If you can stomach a P channel power mosfet, there are some available that
will withstand 500 V.

Jon

Tom Schlangen wrote:

Hi Patrick,

thank you for this practical example of SS CC plate load
and CCS.

I am wondering if there are HV PNP transistors out there
(and obtanium) which will stand at least, say, 500 volts.

KSE350 is ok to 350v I think; there are a few others out there, but
MJE350 is OK.
Otherwise use a hv mosfet



The MJE350 you use in your line stage does 300V, which
obviously is sufficient with the B+ of 250V you use in
any case.

But other tubes (in other apps) like considerable higher
voltages across them, like, say, 6SL7.

But they only draw 1 or 2 mA, so maybe some other device is better.

While the plate
load transistor theoretically only needs to withstand the
B+ voltage minus the voltage dropped across the tube, I
would feel much better if I could use a transistor which
just in case would be able to stand the full B+.

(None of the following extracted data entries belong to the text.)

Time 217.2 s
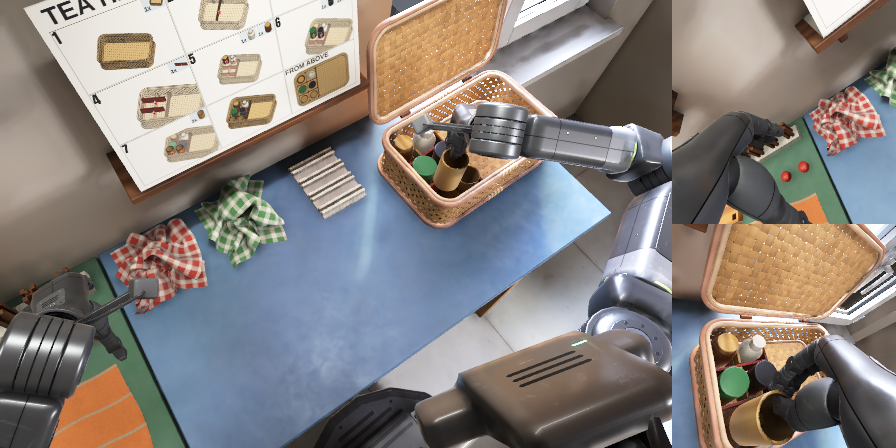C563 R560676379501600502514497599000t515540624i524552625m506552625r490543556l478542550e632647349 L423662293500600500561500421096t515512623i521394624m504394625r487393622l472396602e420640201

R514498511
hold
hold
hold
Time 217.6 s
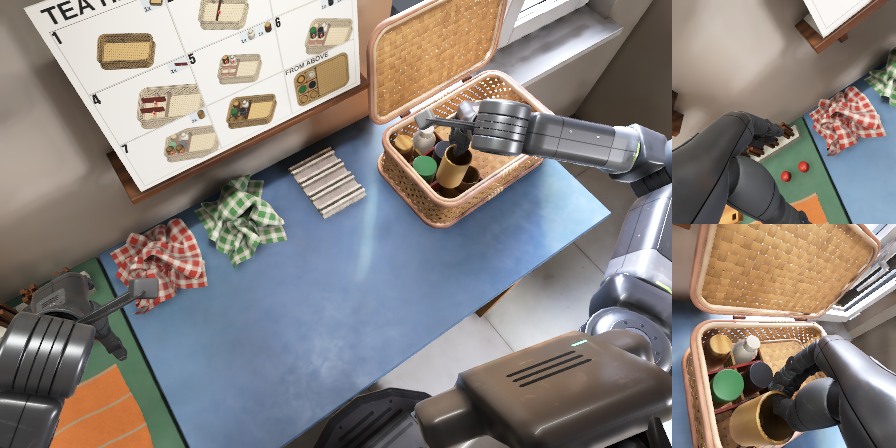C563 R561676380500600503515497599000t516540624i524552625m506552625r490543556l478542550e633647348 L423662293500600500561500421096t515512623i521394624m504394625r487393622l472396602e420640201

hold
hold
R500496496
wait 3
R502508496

So, got any suggestions at hand for HV PNP BJTs?

You don't need to have a high B+ with a pnp CCS transistor.

The circuit I have posted nominates Ea = 120V and Ia = 5mA.
Now if you draw the 120v + 5mA Q point on the curves for 6SN7, you will
find the
max swing down of Ea is maybe 40pk volts because its limited by
the Ra line for Eg1 = 0V, and the swing up however is from +120 to maybe
+237V, since B+
is +250V and there is about 12V minimum voltage across the transistor.

So the B+ could be +200V, and the tube working will still give 30vrms
output,
and no difference at all in thd since the DC supply device has about 20M
dynamic impedance, ie,
it is a virtual CCS regardless of where the supply B+ voltage is.

One could set the Ia at 4 mA, to allow a wider V swing, or more even in
each direction
but its not needed, since we will never need more than a few volts from
V1 anode.
The 120v and 5 mA of current is a fair way to set up a 6CG7/6SN7,
and will also well suit a 6H30, because its Ra is lower, and
it is like 3 x 12AU7 paralleled within the one tube, so the Ra lines
are steeper, and the swing down before grid current is more.

The beauty of the CCS load is that you can set how you like,
then juggle Rk values, and the anode voltage
will be where you want it for any given value of Ia, and there
is no need to calculated the values of the DC feed resistor,
and no lessening of the effective B+ due to the combined effect
of the DC RL and the AC RL.

CCS allow tubes to sing.

Patrick Turner.





Tnx2u,

Tom

--
Do not meddle in the affairs of wizards,
for you are crunchy and good with ketchup.